In this paper, we analyze the capacity of super-resolution of one-dimensional positive sources. In particular, we consider the same setting as in [arXiv:1904.09186v2 [math.NA]] and generalize the results there to the case of super-resolving positive sources. To be more specific, we consider resolving $d$ positive point sources with $p \leqslant d$ nodes closely spaced and forming a cluster, while the rest of the nodes are well separated.
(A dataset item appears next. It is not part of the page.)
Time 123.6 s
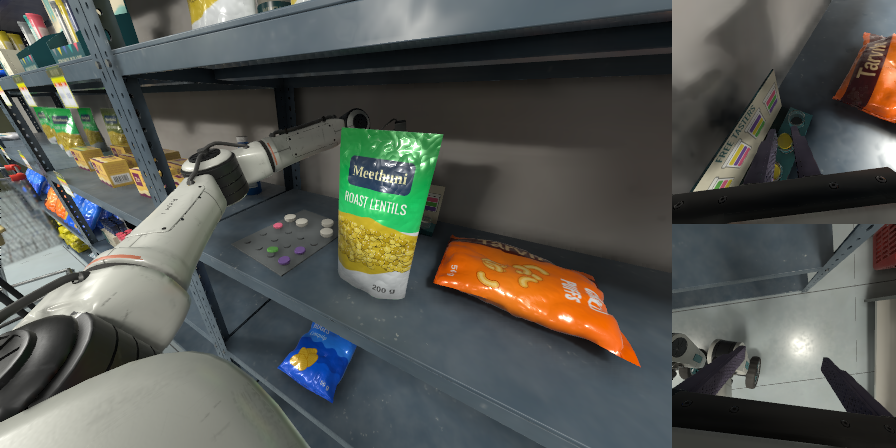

Similarly to [arXiv:1904.09186v2 [math.NA]], our results show that when the noise level $\epsilon \lesssim \mathrm{SRF}^{-2 p+1}$, where $\mathrm{SRF}=(\Omega \Delta)^{-1}$ with $\Omega$ being the cutoff frequency and $\Delta$ the minimal separation between the nodes, the minimax error rate for reconstructing the cluster nodes is of order $\frac{1}{\Omega} \mathrm{SRF}^{2 p-2} \epsilon$, while for recovering the corresponding amplitudes $\left\{a_j\right\}$ the rate is of order $\mathrm{SRF}^{2 p-1} \epsilon$. For the non-cluster nodes, the corresponding minimax rates for the recovery of nodes and amplitudes are of order $\frac{\epsilon}{\Omega}$ and $\epsilon$, respectively. Our numerical experiments show that the Matrix Pencil method achieves the above optimal bounds when resolving the positive sources.